Below is the list of things I needed to do to get the server running. I managed to do all of this in just under two hours. It then took me another two hours of finding over 300 contracts so that I could upload them into the system.  All-in-all, that’s not bad (four hours’ labor + $0.00) for an excellent document management system that could have cost a lot of money!
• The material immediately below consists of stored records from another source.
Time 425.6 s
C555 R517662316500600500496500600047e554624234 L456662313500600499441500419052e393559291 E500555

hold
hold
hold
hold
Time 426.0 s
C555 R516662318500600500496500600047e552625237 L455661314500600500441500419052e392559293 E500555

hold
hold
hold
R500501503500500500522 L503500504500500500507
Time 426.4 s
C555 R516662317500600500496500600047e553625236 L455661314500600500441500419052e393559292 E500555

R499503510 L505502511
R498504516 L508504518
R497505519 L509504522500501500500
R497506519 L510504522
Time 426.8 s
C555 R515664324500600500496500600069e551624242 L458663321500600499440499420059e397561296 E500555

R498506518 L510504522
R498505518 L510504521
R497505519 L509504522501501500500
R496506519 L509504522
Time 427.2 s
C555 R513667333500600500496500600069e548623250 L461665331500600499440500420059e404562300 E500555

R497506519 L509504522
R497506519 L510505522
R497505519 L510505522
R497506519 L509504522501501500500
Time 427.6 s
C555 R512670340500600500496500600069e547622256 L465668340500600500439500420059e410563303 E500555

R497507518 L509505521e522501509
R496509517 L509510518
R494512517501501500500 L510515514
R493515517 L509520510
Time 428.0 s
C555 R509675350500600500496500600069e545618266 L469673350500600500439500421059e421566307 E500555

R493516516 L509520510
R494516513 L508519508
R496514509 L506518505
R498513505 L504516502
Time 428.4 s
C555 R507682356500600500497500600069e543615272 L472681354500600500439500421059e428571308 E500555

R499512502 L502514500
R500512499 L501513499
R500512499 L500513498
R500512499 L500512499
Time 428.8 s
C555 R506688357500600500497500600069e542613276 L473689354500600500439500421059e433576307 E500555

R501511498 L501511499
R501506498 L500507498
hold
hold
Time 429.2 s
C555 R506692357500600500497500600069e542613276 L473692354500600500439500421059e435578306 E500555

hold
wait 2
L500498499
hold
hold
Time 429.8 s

  1. Boot from a (free) GParted disc on a Dell Vostro 200 computer to remove any existing partitions
  2. In BIOS, set the computer so that it will run without a keyboard without stopping during POST
  3. Boot from a (free) Ubuntu disc and install it as a server
    1. Choose server install
    2. Use entire disk with LVM
    3. Install GRUB
    4. Install OpenSSH server and LAMP
  4. Edit the /etc/network/interfaces file to give the server a static IP address
  5. Edit the /etc/apache2/apache2.conf file to give the webserver its name
  6. Create a CNAME record in my DNS server of contracts for this Intranet server
  7. Run sudo apt-get update, sudo apt-get upgrade and sudo do-release-upgrade to make sure that I’m using the latest software
  8. Run sudo apt-get install unzip to install this necessary software
  9. To pull the latest zip file from their website, in my home directory run the command  wget http://www.kloudspeaker.com/download/latest.php, run unzip to expand the file structure and then copy this recursively to the /var/www/html area under a kloudspeaker folder name, remembering to use the -a option for the sudo cp command to get hidden files as well
  10. Log into MySQL as the root user with mysql -u root -p and then from this console, run create database kloudspeaker; and then run exit; to come out of the MySQL client
  11. Edit the /var/www/html/loudspeaker/backend/configuration.php file, setting the appropriate database credentials for the newly-created kloudspeaker database, as well as adding "EventLogging" => array() to the list of plugins
  12. Edit the /etc/apache2/sites-available/000-default.conf configuration file to change the DocumentRoot to /var/www/html/kloudspeaker
  13. From another computer, visit the http://contracts/backend/install link to start their installation, verifying the database credentials and next, creating an administrative user for the software
  14. Back in a terminal, manually create a folder at the root with sudo mkdir /files and subfolders below this to hold each subgroup
  15. Run sudo chown -R www-data:www-data /files to make sure that the Apache service user can control the files uploaded into the system
  16. Edit /etc/php/7.0/apache2/php.ini to add these two lines: upload_max_filesize = 40M and post_max_size = 40M
  17. Run sudo apt-get update and sudo apt-get upgrade again to verify that your system is up-to-date after bringing in software
  18. Again from another computer, log into the website interface, creating users, groups, adjusting the access rights to the folders you’ve defined, making sure to test as a non-administrator user to verify the results
  19. Shut down the Ubuntu server, remove all peripherals and put the computer into the server room with only Ethernet cable and power cord connections, turning it back on

Using Kloudspeaker

Now that everything’s installed and setup, you add the user accounts for the people who also need access. You use their email address so it will invite them to create their own passwords.

I’m very pleased with the way this has turned out and how little effort was required to get it going. I’d highly recommend this software for businesses.